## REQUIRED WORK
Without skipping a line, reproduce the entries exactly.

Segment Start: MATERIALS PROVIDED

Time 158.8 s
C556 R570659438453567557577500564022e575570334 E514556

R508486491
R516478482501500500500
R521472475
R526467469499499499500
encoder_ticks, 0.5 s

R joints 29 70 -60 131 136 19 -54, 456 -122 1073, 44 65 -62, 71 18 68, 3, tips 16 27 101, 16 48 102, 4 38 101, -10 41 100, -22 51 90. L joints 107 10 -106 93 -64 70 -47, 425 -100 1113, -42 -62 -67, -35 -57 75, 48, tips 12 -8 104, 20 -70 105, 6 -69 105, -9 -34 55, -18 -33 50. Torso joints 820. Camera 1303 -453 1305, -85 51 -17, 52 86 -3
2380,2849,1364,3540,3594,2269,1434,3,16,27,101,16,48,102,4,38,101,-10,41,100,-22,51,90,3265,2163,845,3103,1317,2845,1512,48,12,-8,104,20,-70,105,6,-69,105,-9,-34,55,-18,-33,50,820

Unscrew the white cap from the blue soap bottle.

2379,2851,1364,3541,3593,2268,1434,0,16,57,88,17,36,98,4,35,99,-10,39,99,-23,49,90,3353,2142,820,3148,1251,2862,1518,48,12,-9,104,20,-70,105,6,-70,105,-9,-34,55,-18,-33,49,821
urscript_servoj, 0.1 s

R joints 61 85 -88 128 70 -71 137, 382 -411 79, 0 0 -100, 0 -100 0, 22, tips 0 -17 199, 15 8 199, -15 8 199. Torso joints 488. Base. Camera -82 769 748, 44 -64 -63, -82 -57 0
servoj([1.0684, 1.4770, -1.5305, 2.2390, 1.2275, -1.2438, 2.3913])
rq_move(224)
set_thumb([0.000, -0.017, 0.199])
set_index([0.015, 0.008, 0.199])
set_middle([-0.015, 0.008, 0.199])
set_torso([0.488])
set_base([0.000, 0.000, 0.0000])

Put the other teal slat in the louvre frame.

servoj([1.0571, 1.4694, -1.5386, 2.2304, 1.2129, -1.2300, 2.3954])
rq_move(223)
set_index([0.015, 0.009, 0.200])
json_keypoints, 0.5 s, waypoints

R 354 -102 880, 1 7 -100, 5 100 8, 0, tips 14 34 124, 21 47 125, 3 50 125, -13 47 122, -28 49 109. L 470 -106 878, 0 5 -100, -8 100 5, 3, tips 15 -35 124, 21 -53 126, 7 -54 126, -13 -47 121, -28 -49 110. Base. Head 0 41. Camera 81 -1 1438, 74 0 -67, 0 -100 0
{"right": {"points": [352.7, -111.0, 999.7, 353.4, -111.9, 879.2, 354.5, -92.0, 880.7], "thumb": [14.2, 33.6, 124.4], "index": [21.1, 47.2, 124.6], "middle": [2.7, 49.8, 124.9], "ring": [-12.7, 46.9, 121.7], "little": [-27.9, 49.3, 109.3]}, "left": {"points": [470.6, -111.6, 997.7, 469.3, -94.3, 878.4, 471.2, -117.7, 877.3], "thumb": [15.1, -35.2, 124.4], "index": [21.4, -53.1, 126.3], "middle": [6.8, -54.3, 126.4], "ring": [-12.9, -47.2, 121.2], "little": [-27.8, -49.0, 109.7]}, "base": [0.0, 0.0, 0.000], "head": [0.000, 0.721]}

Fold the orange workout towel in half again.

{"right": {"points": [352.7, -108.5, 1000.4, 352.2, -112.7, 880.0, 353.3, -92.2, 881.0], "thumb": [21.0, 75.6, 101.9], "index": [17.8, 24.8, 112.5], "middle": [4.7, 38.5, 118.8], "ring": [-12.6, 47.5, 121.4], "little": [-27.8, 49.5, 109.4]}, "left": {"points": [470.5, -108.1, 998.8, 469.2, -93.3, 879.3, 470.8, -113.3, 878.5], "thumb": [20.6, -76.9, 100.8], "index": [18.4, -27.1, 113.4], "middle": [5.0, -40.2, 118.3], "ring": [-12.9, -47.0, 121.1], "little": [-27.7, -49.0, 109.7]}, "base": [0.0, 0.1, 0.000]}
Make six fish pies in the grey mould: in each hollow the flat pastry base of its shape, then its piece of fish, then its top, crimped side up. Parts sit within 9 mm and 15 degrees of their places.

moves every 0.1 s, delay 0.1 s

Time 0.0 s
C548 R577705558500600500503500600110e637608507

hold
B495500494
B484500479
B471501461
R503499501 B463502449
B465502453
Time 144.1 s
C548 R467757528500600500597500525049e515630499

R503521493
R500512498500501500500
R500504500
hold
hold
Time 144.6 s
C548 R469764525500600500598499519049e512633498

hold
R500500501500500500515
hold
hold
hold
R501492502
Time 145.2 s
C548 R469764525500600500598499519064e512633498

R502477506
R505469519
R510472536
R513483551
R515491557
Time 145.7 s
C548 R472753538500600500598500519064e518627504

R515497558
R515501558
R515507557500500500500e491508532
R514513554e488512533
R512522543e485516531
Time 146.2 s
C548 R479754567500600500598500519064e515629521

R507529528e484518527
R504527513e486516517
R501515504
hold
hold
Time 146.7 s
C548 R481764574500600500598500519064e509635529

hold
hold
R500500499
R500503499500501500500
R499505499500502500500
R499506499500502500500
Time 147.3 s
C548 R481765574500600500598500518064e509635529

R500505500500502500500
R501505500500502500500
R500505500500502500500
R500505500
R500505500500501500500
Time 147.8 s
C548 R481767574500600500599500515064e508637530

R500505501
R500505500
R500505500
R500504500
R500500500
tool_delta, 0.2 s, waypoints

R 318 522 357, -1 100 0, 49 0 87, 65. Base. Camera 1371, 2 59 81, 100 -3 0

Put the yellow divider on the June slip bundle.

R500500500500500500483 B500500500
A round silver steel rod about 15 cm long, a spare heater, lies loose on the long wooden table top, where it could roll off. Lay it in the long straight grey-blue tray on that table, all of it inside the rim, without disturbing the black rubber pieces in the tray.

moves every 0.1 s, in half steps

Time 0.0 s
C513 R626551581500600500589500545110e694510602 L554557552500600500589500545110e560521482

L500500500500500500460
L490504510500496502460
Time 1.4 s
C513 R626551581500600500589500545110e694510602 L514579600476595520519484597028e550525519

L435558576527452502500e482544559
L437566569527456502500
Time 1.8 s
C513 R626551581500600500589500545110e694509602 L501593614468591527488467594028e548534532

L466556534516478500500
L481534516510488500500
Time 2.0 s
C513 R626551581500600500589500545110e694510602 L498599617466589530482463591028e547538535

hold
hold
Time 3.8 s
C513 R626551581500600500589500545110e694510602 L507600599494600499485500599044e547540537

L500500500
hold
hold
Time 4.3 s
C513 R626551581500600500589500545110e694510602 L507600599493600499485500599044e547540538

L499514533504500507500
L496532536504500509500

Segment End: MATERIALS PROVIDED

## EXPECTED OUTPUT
Time 158.8 s
C556 R570659438453567557577500564022e575570334 E514556

R508486491
R516478482501500500500
R521472475
R526467469499499499500
encoder_ticks, 0.5 s

R joints 29 70 -60 131 136 19 -54, 456 -122 1073, 44 65 -62, 71 18 68, 3, tips 16 27 101, 16 48 102, 4 38 101, -10 41 100, -22 51 90. L joints 107 10 -106 93 -64 70 -47, 425 -100 1113, -42 -62 -67, -35 -57 75, 48, tips 12 -8 104, 20 -70 105, 6 -69 105, -9 -34 55, -18 -33 50. Torso joints 820. Camera 1303 -453 1305, -85 51 -17, 52 86 -3
2380,2849,1364,3540,3594,2269,1434,3,16,27,101,16,48,102,4,38,101,-10,41,100,-22,51,90,3265,2163,845,3103,1317,2845,1512,48,12,-8,104,20,-70,105,6,-69,105,-9,-34,55,-18,-33,50,820

Unscrew the white cap from the blue soap bottle.

2379,2851,1364,3541,3593,2268,1434,0,16,57,88,17,36,98,4,35,99,-10,39,99,-23,49,90,3353,2142,820,3148,1251,2862,1518,48,12,-9,104,20,-70,105,6,-70,105,-9,-34,55,-18,-33,49,821
urscript_servoj, 0.1 s

R joints 61 85 -88 128 70 -71 137, 382 -411 79, 0 0 -100, 0 -100 0, 22, tips 0 -17 199, 15 8 199, -15 8 199. Torso joints 488. Base. Camera -82 769 748, 44 -64 -63, -82 -57 0
servoj([1.0684, 1.4770, -1.5305, 2.2390, 1.2275, -1.2438, 2.3913])
rq_move(224)
set_thumb([0.000, -0.017, 0.199])
set_index([0.015, 0.008, 0.199])
set_middle([-0.015, 0.008, 0.199])
set_torso([0.488])
set_base([0.000, 0.000, 0.0000])

Put the other teal slat in the louvre frame.

servoj([1.0571, 1.4694, -1.5386, 2.2304, 1.2129, -1.2300, 2.3954])
rq_move(223)
set_index([0.015, 0.009, 0.200])
json_keypoints, 0.5 s, waypoints

R 354 -102 880, 1 7 -100, 5 100 8, 0, tips 14 34 124, 21 47 125, 3 50 125, -13 47 122, -28 49 109. L 470 -106 878, 0 5 -100, -8 100 5, 3, tips 15 -35 124, 21 -53 126, 7 -54 126, -13 -47 121, -28 -49 110. Base. Head 0 41. Camera 81 -1 1438, 74 0 -67, 0 -100 0
{"right": {"points": [352.7, -111.0, 999.7, 353.4, -111.9, 879.2, 354.5, -92.0, 880.7], "thumb": [14.2, 33.6, 124.4], "index": [21.1, 47.2, 124.6], "middle": [2.7, 49.8, 124.9], "ring": [-12.7, 46.9, 121.7], "little": [-27.9, 49.3, 109.3]}, "left": {"points": [470.6, -111.6, 997.7, 469.3, -94.3, 878.4, 471.2, -117.7, 877.3], "thumb": [15.1, -35.2, 124.4], "index": [21.4, -53.1, 126.3], "middle": [6.8, -54.3, 126.4], "ring": [-12.9, -47.2, 121.2], "little": [-27.8, -49.0, 109.7]}, "base": [0.0, 0.0, 0.000], "head": [0.000, 0.721]}

Fold the orange workout towel in half again.

{"right": {"points": [352.7, -108.5, 1000.4, 352.2, -112.7, 880.0, 353.3, -92.2, 881.0], "thumb": [21.0, 75.6, 101.9], "index": [17.8, 24.8, 112.5], "middle": [4.7, 38.5, 118.8], "ring": [-12.6, 47.5, 121.4], "little": [-27.8, 49.5, 109.4]}, "left": {"points": [470.5, -108.1, 998.8, 469.2, -93.3, 879.3, 470.8, -113.3, 878.5], "thumb": [20.6, -76.9, 100.8], "index": [18.4, -27.1, 113.4], "middle": [5.0, -40.2, 118.3], "ring": [-12.9, -47.0, 121.1], "little": [-27.7, -49.0, 109.7]}, "base": [0.0, 0.1, 0.000]}
Make six fish pies in the grey mould: in each hollow the flat pastry base of its shape, then its piece of fish, then its top, crimped side up. Parts sit within 9 mm and 15 degrees of their places.

moves every 0.1 s, delay 0.1 s

Time 0.0 s
C548 R577705558500600500503500600110e637608507

hold
B495500494
B484500479
B471501461
R503499501 B463502449
B465502453
Time 144.1 s
C548 R467757528500600500597500525049e515630499

R503521493
R500512498500501500500
R500504500
hold
hold
Time 144.6 s
C548 R469764525500600500598499519049e512633498

hold
R500500501500500500515
hold
hold
hold
R501492502
Time 145.2 s
C548 R469764525500600500598499519064e512633498

R502477506
R505469519
R510472536
R513483551
R515491557
Time 145.7 s
C548 R472753538500600500598500519064e518627504

R515497558
R515501558
R515507557500500500500e491508532
R514513554e488512533
R512522543e485516531
Time 146.2 s
C548 R479754567500600500598500519064e515629521

R507529528e484518527
R504527513e486516517
R501515504
hold
hold
Time 146.7 s
C548 R481764574500600500598500519064e509635529

hold
hold
R500500499
R500503499500501500500
R499505499500502500500
R499506499500502500500
Time 147.3 s
C548 R481765574500600500598500518064e509635529

R500505500500502500500
R501505500500502500500
R500505500500502500500
R500505500
R500505500500501500500
Time 147.8 s
C548 R481767574500600500599500515064e508637530

R500505501
R500505500
R500505500
R500504500
R500500500
tool_delta, 0.2 s, waypoints

R 318 522 357, -1 100 0, 49 0 87, 65. Base. Camera 1371, 2 59 81, 100 -3 0

Put the yellow divider on the June slip bundle.

R500500500500500500483 B500500500
A round silver steel rod about 15 cm long, a spare heater, lies loose on the long wooden table top, where it could roll off. Lay it in the long straight grey-blue tray on that table, all of it inside the rim, without disturbing the black rubber pieces in the tray.

moves every 0.1 s, in half steps

Time 0.0 s
C513 R626551581500600500589500545110e694510602 L554557552500600500589500545110e560521482

L500500500500500500460
L490504510500496502460
Time 1.4 s
C513 R626551581500600500589500545110e694510602 L514579600476595520519484597028e550525519

L435558576527452502500e482544559
L437566569527456502500
Time 1.8 s
C513 R626551581500600500589500545110e694509602 L501593614468591527488467594028e548534532

L466556534516478500500
L481534516510488500500
Time 2.0 s
C513 R626551581500600500589500545110e694510602 L498599617466589530482463591028e547538535

hold
hold
Time 3.8 s
C513 R626551581500600500589500545110e694510602 L507600599494600499485500599044e547540537

L500500500
hold
hold
Time 4.3 s
C513 R626551581500600500589500545110e694510602 L507600599493600499485500599044e547540538

L499514533504500507500
L496532536504500509500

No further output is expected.